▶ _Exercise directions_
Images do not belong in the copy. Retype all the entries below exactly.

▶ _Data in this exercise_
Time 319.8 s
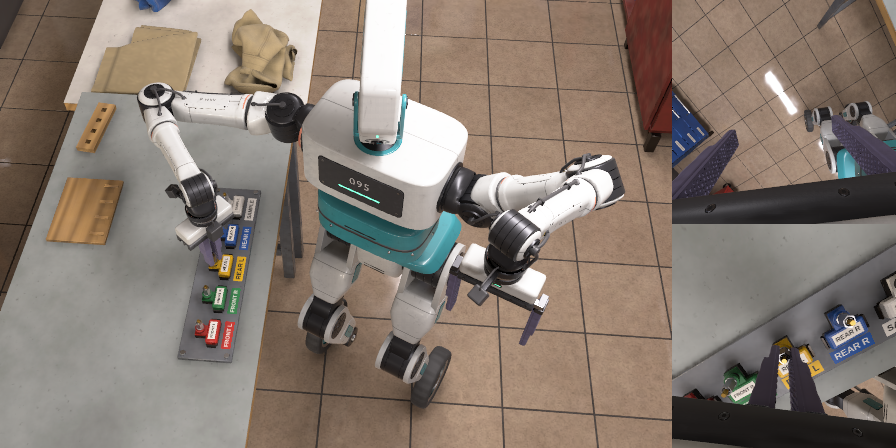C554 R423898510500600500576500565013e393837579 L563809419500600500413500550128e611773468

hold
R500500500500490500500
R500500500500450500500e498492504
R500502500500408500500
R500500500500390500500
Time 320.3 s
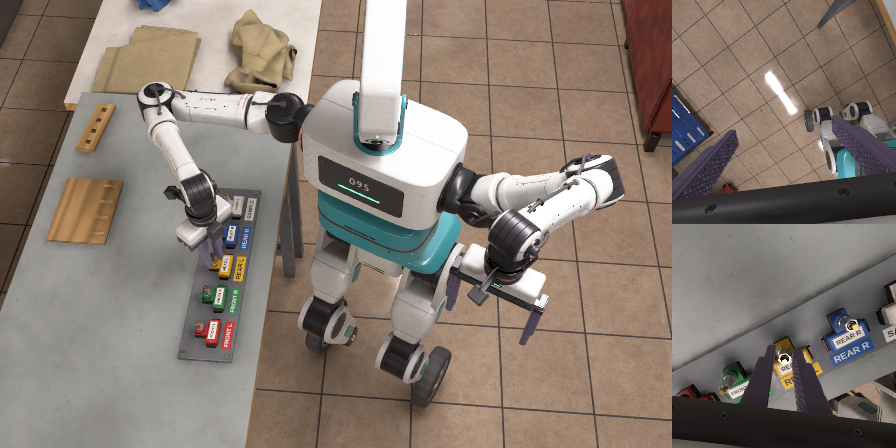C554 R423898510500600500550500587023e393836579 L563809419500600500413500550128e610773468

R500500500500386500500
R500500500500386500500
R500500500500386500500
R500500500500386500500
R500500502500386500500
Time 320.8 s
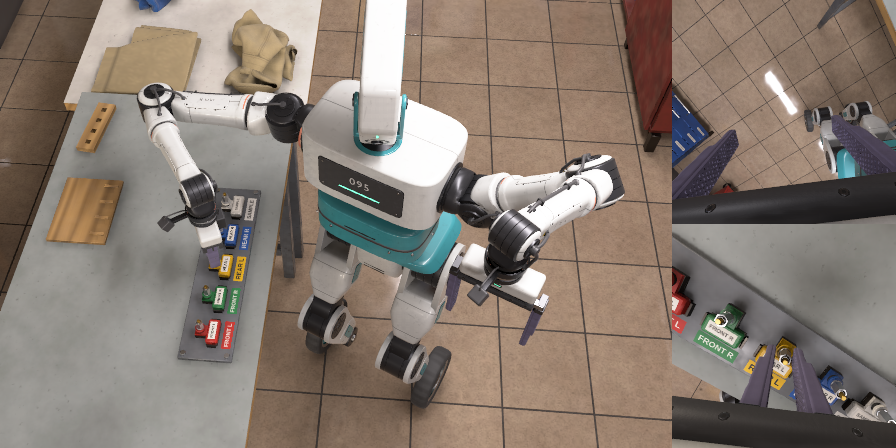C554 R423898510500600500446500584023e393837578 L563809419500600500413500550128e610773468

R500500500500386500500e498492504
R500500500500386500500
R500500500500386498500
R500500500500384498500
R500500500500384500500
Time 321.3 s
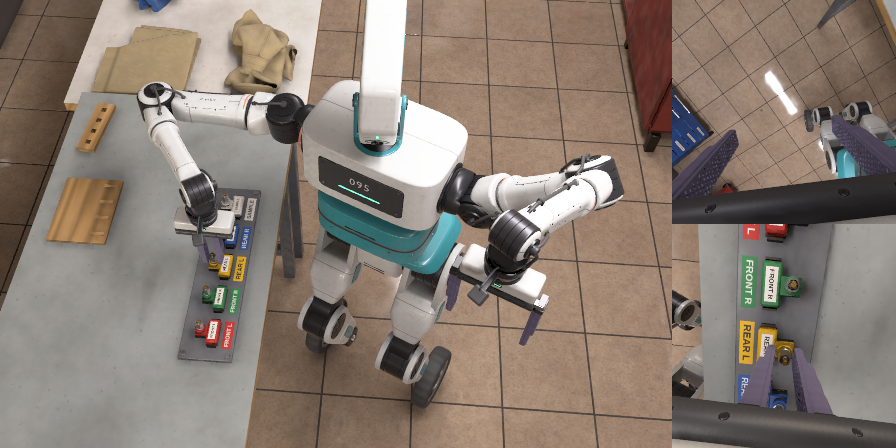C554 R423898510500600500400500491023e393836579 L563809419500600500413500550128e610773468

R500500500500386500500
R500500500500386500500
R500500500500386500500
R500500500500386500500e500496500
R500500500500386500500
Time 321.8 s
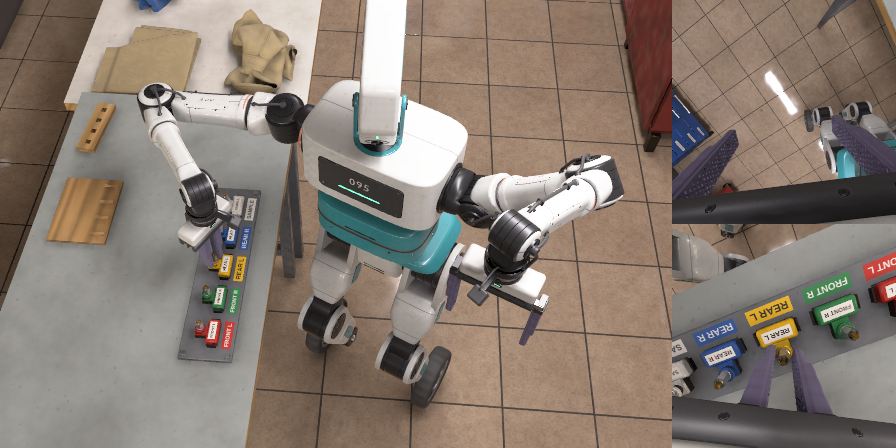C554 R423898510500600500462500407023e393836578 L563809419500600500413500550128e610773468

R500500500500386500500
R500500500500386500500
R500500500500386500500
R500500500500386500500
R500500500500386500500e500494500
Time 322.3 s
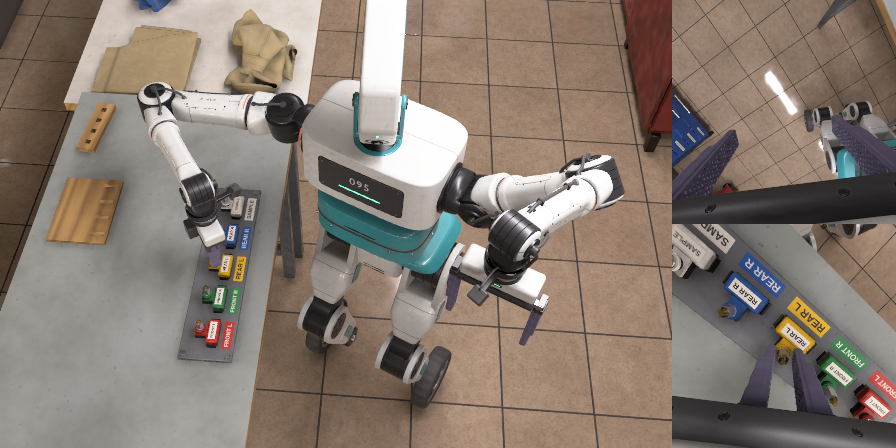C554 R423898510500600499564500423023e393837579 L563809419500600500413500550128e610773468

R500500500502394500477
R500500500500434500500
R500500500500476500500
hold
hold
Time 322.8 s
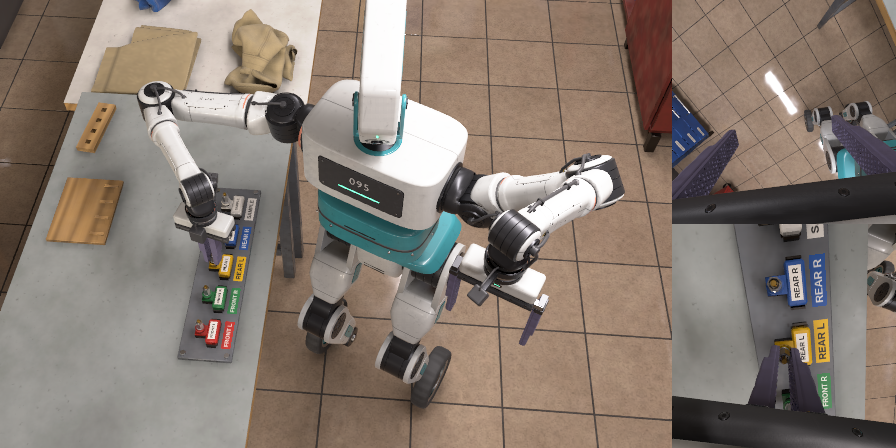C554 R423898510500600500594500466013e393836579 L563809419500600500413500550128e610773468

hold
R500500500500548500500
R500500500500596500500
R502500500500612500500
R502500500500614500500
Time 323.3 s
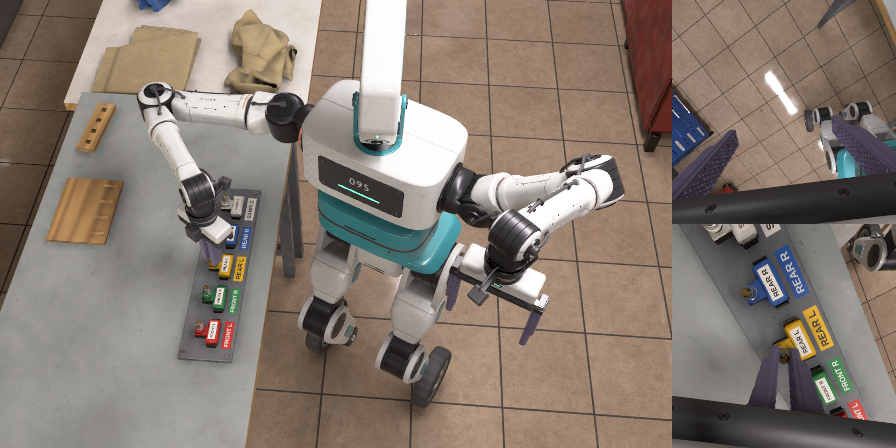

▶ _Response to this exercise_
Time 319.8 s
C554 R423898510500600500576500565013e393837579 L563809419500600500413500550128e611773468

hold
R500500500500490500500
R500500500500450500500e498492504
R500502500500408500500
R500500500500390500500
Time 320.3 s
C554 R423898510500600500550500587023e393836579 L563809419500600500413500550128e610773468

R500500500500386500500
R500500500500386500500
R500500500500386500500
R500500500500386500500
R500500502500386500500
Time 320.8 s
C554 R423898510500600500446500584023e393837578 L563809419500600500413500550128e610773468

R500500500500386500500e498492504
R500500500500386500500
R500500500500386498500
R500500500500384498500
R500500500500384500500
Time 321.3 s
C554 R423898510500600500400500491023e393836579 L563809419500600500413500550128e610773468

R500500500500386500500
R500500500500386500500
R500500500500386500500
R500500500500386500500e500496500
R500500500500386500500
Time 321.8 s
C554 R423898510500600500462500407023e393836578 L563809419500600500413500550128e610773468

R500500500500386500500
R500500500500386500500
R500500500500386500500
R500500500500386500500
R500500500500386500500e500494500
Time 322.3 s
C554 R423898510500600499564500423023e393837579 L563809419500600500413500550128e610773468

R500500500502394500477
R500500500500434500500
R500500500500476500500
hold
hold
Time 322.8 s
C554 R423898510500600500594500466013e393836579 L563809419500600500413500550128e610773468

hold
R500500500500548500500
R500500500500596500500
R502500500500612500500
R502500500500614500500
Time 323.3 s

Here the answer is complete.